In the meantime, temperatures were in the low 40s, with the wind chill below freezing. The resident was poorly clothed, wearing only indoor clothing.
He was found two days later, frozen to death next to a dumpster nearly four miles from the facility.
Now, his family is filing a wrongful death lawsuit against the nursing home, claiming that its negligence and failure to report the resident as missing led to his death.
Wrongful Death Lawsuit Against Nursing Home
The wrongful death lawsuit claims that the nursing home breached its duty of care by letting someone they knew suffered from dementia, and who had a history of trying to leave the facility, to walk out unimpeded. The fact that the resident had been living at the facility for three years in largely the same condition served as strong evidence that the nursing home was on notice about his limitations and tendencies.
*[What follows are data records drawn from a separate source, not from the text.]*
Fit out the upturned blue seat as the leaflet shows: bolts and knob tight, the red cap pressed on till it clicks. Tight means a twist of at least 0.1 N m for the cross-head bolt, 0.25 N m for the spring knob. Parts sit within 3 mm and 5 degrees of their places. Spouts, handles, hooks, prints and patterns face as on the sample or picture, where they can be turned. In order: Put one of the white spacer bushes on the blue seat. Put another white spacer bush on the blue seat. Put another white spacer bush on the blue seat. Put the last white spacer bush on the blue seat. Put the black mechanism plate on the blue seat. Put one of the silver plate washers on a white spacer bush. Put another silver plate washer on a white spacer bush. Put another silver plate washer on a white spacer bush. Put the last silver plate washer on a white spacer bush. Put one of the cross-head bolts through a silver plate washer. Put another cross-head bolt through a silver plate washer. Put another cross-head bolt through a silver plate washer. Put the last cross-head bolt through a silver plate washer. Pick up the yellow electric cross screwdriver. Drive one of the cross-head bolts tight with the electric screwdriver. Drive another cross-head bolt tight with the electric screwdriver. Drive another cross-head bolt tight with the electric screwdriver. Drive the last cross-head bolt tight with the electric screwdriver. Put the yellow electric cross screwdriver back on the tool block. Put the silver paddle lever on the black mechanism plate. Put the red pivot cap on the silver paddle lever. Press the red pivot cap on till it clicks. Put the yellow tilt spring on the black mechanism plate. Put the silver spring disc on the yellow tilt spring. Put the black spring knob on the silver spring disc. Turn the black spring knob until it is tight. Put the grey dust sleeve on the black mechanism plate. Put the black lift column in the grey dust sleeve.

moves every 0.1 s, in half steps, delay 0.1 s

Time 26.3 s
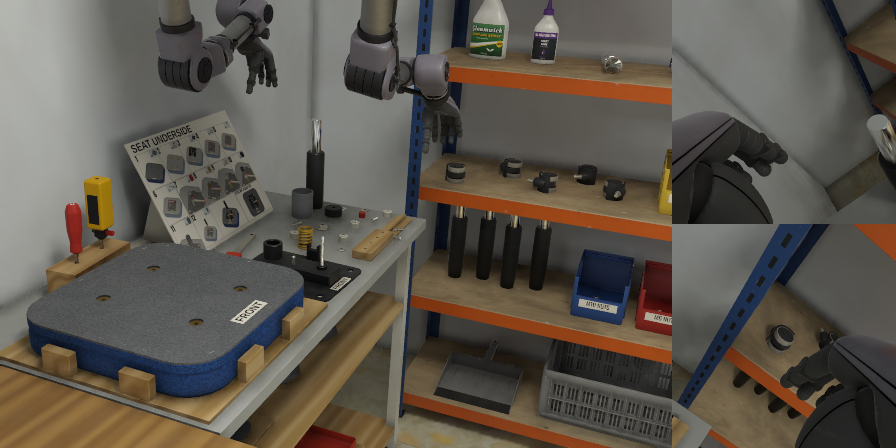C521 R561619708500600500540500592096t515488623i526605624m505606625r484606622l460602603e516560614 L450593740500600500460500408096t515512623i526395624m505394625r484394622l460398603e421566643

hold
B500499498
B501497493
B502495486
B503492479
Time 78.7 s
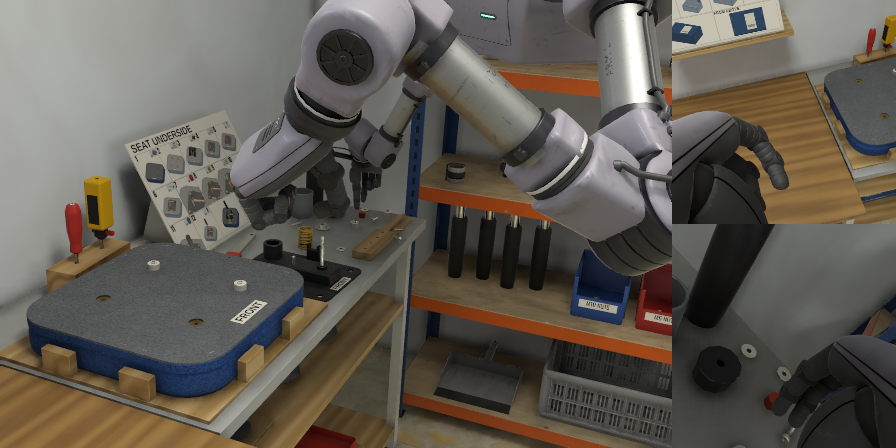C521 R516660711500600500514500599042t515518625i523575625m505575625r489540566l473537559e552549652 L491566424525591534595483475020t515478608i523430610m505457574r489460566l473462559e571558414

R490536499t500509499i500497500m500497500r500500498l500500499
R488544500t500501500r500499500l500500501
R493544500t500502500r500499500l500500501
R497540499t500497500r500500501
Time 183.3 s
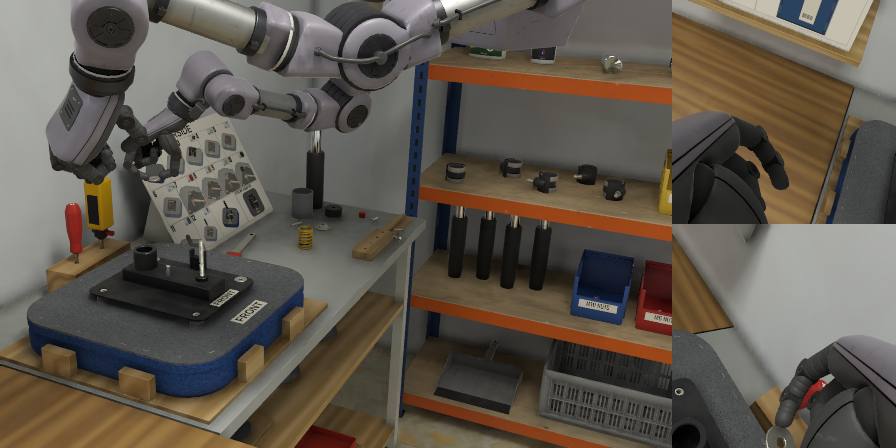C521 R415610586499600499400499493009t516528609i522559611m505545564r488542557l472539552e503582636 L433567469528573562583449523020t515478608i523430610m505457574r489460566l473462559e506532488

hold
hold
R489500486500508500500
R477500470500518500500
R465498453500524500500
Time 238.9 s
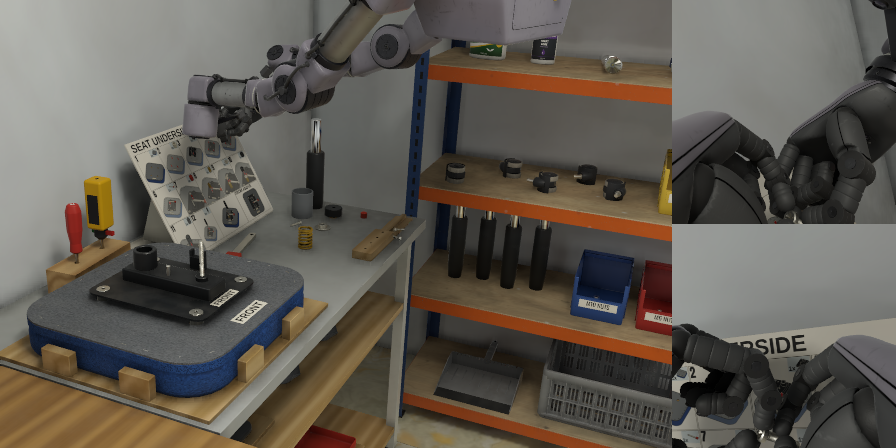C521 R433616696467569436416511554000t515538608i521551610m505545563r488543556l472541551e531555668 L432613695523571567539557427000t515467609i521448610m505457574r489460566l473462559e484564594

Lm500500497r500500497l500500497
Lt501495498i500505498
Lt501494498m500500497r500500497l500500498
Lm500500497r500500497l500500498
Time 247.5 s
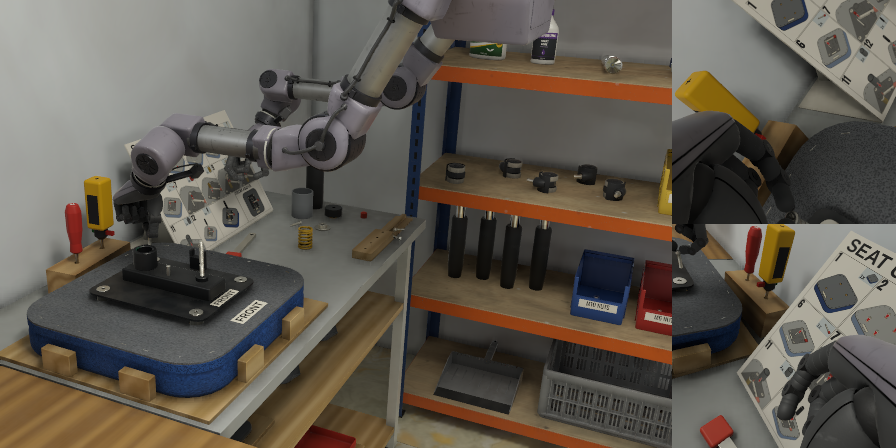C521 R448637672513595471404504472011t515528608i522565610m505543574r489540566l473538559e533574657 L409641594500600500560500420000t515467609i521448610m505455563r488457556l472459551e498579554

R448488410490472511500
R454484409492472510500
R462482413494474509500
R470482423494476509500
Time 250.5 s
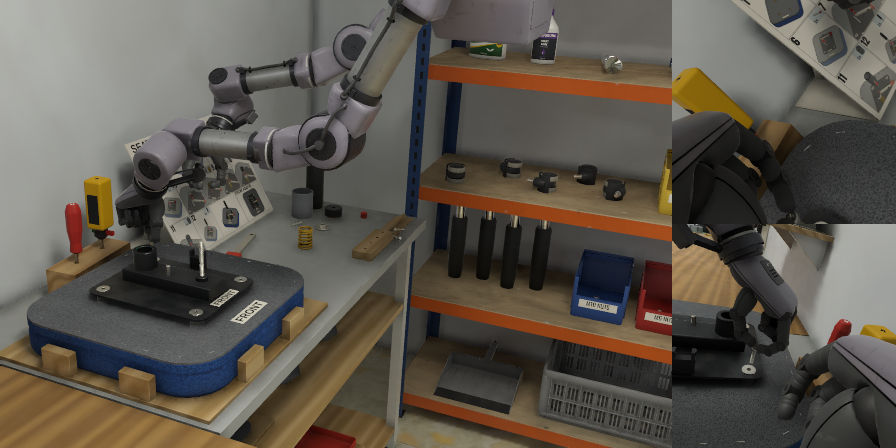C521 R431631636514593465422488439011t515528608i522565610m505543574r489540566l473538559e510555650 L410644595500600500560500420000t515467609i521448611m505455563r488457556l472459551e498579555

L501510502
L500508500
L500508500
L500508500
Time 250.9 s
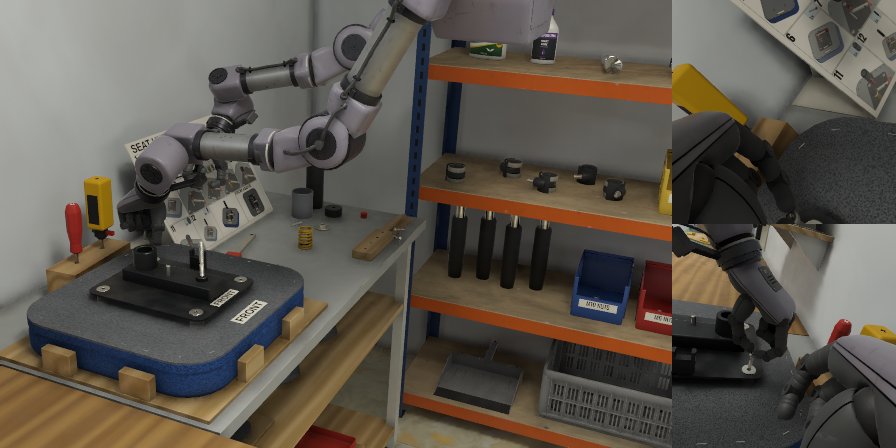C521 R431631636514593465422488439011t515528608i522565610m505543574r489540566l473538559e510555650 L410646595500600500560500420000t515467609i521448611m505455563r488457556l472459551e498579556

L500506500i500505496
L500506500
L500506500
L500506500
Then, to make matters worse, the home did not report his absence until early the next morning, stalling the manhunt until it was too late.
A Vague Standard of Care for Nursing Homes
Personal injury lawsuits – including those that are for wrongful death – rely on establishing a duty of care for the defendant, showing that the defendant breached that duty and that the breach was the cause of the injuries suffered.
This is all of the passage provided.